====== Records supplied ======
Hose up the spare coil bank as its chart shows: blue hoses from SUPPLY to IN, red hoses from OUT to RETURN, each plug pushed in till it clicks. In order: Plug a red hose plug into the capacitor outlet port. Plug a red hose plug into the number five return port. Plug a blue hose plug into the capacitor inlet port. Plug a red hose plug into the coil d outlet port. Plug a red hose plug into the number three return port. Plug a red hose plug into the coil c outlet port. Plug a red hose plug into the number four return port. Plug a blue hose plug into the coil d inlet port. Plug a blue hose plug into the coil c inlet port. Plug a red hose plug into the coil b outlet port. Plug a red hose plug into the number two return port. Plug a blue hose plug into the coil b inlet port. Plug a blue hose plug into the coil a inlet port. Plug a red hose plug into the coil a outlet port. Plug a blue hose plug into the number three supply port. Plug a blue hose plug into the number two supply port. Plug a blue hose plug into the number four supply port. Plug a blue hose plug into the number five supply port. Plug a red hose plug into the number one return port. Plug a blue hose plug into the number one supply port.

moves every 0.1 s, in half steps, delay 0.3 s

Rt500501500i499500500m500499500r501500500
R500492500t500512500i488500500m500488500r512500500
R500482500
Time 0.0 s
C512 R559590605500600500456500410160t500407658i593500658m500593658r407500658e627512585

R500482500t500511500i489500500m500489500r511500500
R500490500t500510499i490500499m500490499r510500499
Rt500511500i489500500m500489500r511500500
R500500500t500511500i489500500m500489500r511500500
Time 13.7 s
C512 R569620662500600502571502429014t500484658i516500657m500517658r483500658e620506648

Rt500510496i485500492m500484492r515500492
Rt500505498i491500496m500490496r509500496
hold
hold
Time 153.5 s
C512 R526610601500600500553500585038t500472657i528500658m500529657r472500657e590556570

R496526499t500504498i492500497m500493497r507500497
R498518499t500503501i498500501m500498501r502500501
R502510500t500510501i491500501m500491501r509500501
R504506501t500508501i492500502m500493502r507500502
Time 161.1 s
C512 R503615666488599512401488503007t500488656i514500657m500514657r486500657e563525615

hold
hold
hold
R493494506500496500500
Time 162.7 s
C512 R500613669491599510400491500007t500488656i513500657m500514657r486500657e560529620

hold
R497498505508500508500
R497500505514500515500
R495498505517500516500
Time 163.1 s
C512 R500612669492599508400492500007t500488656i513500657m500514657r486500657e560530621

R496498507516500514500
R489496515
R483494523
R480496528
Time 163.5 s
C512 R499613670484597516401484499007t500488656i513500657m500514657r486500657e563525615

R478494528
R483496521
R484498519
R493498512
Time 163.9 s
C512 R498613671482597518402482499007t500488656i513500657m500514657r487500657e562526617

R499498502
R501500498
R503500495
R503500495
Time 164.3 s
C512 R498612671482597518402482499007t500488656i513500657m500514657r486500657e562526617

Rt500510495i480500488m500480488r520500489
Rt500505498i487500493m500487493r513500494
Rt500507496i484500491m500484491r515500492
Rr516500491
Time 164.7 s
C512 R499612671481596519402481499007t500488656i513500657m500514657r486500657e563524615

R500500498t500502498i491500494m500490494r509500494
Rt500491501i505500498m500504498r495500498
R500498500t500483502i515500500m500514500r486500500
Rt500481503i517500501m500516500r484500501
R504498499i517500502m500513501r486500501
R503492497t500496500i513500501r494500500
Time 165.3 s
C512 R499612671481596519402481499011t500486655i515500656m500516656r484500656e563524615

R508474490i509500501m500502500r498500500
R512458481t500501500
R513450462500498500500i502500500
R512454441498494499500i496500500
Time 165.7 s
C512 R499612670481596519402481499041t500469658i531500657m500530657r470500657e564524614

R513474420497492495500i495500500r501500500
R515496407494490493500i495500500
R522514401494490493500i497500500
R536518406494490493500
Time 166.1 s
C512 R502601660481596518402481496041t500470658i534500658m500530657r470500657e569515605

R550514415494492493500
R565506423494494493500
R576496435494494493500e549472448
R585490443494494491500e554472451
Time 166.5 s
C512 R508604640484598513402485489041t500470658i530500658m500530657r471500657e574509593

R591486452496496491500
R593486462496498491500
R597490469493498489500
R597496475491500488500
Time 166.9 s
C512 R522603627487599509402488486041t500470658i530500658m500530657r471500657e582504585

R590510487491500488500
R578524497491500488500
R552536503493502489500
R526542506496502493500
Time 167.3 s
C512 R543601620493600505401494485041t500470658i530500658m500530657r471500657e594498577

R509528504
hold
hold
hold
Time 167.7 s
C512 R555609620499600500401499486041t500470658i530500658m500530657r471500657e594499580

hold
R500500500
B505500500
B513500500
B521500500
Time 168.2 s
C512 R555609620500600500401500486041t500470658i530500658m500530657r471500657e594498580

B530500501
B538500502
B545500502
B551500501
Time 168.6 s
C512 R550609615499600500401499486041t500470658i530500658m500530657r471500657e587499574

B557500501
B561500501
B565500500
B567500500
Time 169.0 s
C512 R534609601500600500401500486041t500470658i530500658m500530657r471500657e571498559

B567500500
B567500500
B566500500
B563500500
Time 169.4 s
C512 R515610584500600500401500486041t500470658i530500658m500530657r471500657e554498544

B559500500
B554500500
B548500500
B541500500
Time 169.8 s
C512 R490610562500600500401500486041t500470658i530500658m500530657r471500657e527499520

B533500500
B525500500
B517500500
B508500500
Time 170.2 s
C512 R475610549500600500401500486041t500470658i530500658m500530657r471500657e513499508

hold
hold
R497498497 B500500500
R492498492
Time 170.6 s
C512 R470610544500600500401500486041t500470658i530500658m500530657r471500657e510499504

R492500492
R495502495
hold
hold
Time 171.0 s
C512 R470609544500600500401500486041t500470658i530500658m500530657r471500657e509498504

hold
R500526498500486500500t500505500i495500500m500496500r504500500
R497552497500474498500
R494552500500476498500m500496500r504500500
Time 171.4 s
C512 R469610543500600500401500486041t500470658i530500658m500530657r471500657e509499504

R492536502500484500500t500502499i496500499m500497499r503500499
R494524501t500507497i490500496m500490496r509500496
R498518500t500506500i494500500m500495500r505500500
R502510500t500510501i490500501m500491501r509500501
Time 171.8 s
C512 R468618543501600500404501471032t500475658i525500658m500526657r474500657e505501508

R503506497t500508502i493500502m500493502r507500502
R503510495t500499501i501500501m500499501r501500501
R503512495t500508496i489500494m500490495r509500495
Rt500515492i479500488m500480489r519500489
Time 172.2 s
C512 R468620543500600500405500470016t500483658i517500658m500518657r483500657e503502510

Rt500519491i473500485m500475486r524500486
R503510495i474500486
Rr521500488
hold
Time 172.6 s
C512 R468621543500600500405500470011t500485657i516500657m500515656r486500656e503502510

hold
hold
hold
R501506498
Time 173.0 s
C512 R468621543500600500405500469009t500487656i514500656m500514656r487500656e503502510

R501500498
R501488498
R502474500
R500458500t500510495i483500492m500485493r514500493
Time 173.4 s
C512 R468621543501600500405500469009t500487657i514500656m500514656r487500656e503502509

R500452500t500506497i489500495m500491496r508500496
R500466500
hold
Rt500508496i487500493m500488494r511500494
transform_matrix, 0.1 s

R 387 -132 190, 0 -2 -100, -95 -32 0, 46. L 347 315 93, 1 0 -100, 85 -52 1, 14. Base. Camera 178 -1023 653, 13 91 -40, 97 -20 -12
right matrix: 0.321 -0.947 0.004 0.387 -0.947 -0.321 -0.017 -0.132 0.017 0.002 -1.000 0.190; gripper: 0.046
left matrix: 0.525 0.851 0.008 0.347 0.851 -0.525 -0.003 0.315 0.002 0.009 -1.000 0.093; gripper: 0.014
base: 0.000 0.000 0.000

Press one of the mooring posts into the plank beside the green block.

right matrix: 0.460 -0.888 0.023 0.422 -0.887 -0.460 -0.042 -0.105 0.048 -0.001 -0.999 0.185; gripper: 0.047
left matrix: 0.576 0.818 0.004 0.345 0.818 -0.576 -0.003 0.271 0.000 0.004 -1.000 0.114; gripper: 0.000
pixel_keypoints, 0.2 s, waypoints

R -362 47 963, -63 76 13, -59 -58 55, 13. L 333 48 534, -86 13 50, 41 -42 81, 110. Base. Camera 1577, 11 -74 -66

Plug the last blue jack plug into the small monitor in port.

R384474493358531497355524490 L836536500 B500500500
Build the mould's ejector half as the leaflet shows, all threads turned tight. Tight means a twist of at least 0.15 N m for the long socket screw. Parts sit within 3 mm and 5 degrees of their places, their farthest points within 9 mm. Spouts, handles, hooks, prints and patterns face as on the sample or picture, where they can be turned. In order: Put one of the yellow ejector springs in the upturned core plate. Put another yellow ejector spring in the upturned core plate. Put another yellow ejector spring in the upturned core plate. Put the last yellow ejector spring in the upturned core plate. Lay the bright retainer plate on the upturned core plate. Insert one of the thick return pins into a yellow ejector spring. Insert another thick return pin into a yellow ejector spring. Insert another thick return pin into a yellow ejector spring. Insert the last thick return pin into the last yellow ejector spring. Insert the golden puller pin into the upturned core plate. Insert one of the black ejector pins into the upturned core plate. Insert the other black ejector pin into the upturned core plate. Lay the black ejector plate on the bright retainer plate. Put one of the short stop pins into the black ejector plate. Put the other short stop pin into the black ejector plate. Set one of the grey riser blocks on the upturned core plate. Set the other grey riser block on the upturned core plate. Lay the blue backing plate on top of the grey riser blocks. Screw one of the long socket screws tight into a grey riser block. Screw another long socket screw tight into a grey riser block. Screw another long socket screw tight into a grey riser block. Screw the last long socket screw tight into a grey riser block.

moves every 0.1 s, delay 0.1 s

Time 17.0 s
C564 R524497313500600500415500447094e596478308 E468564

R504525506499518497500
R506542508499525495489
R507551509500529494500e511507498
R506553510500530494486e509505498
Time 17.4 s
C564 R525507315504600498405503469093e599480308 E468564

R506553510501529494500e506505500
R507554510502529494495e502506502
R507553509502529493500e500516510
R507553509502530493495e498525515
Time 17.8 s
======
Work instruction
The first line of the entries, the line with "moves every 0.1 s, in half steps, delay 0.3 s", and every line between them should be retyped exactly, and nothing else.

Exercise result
Hose up the spare coil bank as its chart shows: blue hoses from SUPPLY to IN, red hoses from OUT to RETURN, each plug pushed in till it clicks. In order: Plug a red hose plug into the capacitor outlet port. Plug a red hose plug into the number five return port. Plug a blue hose plug into the capacitor inlet port. Plug a red hose plug into the coil d outlet port. Plug a red hose plug into the number three return port. Plug a red hose plug into the coil c outlet port. Plug a red hose plug into the number four return port. Plug a blue hose plug into the coil d inlet port. Plug a blue hose plug into the coil c inlet port. Plug a red hose plug into the coil b outlet port. Plug a red hose plug into the number two return port. Plug a blue hose plug into the coil b inlet port. Plug a blue hose plug into the coil a inlet port. Plug a red hose plug into the coil a outlet port. Plug a blue hose plug into the number three supply port. Plug a blue hose plug into the number two supply port. Plug a blue hose plug into the number four supply port. Plug a blue hose plug into the number five supply port. Plug a red hose plug into the number one return port. Plug a blue hose plug into the number one supply port.

moves every 0.1 s, in half steps, delay 0.3 s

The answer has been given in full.